I want to suggest that there is a least one simple aspect of health that my patients in pain would universally like to have; warmth.

By this I mean the free, full, flow of blood that produces limbs that can tolerate a breeze painlessly. They want to go to bed without socks on and they want hands others are willing to hold or be touched by.

Of course, this is the parasympathetic dominance so ardently sought by those who advocate relaxation as an antidote to stress. But I find quite often that these therapists only emphasize muscular softness and postural stillness. There is rarely any attention paid to the processes and positions that would insure warmth.

In order to truly grow warmer, peripheral vasodilatation should arise from a corrective maneuver, or at least one that doesn’t contribute to significant and adverse deformation of the nervous tissue. Whenever someone moves in a direction that enhances warmth, you can bet that they’re correcting.

Modalities that draw blood to the region in response to the application of external heat might promote healing, but once they are removed, there is no reason for this increased flow to remain. If healing is not required for relief, this kind of care is purely palliative.
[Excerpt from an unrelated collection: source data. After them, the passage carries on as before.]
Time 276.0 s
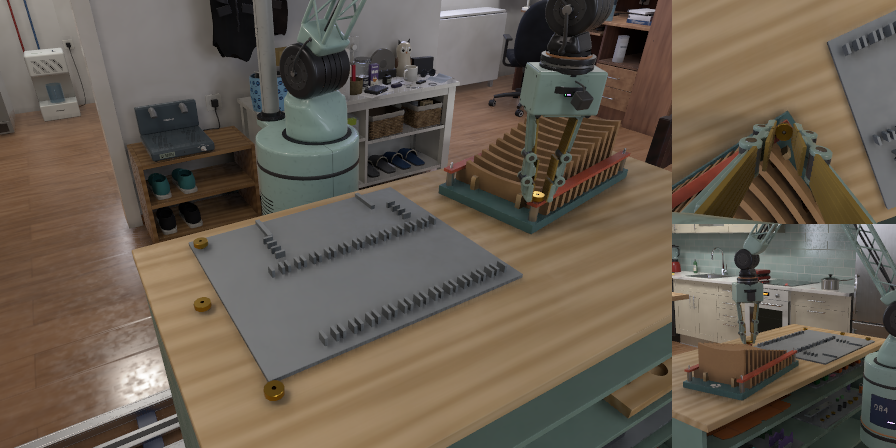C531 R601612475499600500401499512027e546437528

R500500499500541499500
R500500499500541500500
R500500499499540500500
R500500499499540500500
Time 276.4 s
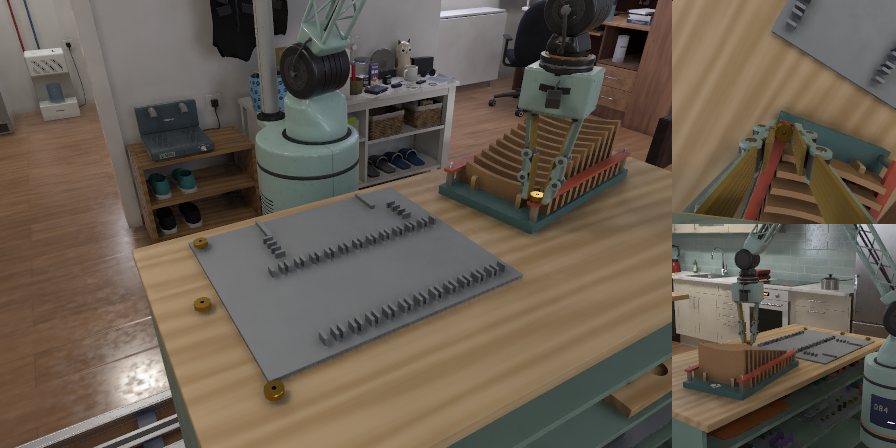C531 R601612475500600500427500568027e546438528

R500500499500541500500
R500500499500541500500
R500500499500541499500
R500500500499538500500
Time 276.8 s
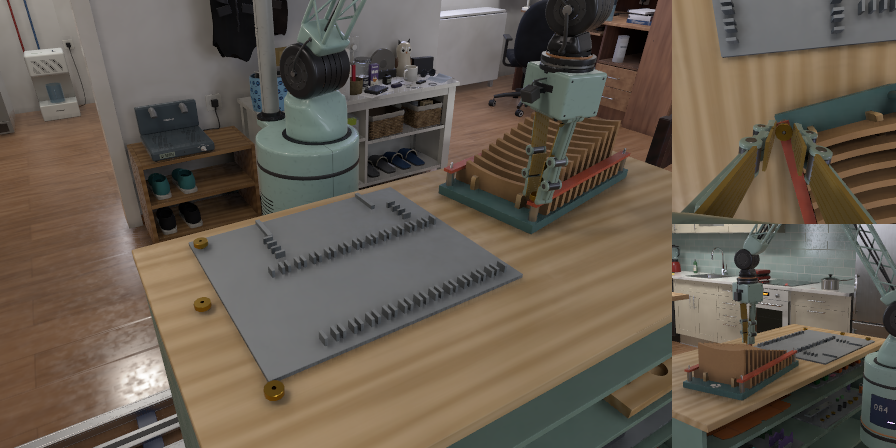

Although growing warmer in response to movement is the result of a complex series of chemical interactions, its manifestation is a simple blushing, an internal sense of flowing and a softening akin to melting in the muscles.
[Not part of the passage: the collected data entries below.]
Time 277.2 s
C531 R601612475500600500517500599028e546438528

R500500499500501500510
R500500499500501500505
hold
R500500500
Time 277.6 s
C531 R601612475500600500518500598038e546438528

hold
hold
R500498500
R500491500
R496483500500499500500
Think of the competitive swimmer on the blocks. Their display of a floppy, pliable body is not the result of relaxation, but physiologic warmth. They go on to display during the course of their event that they can be repetitively deformed without pain.
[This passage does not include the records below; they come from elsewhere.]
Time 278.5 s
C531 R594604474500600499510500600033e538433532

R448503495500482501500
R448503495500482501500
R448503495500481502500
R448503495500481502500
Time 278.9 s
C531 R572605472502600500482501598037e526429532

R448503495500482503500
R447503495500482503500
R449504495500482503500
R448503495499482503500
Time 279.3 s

This is the kind of health I’m certain we need for any pain relief that is prolonged and profound. It arises in the presence of therapy that encourages spontaneous corrective movement, deep diaphragmatic breathing and instruction in resting postures that reduce neural tautness.

None of these will necessarily occur if you just wait for them, they need the presence, handling and instruction of a therapist who understands that this seemingly simple aspect of functioning is essential for recovery.

When it happens in our presence, we know that it was the therapy, and not just time, that truly helped. This is something the doctor is unlikely to ever know.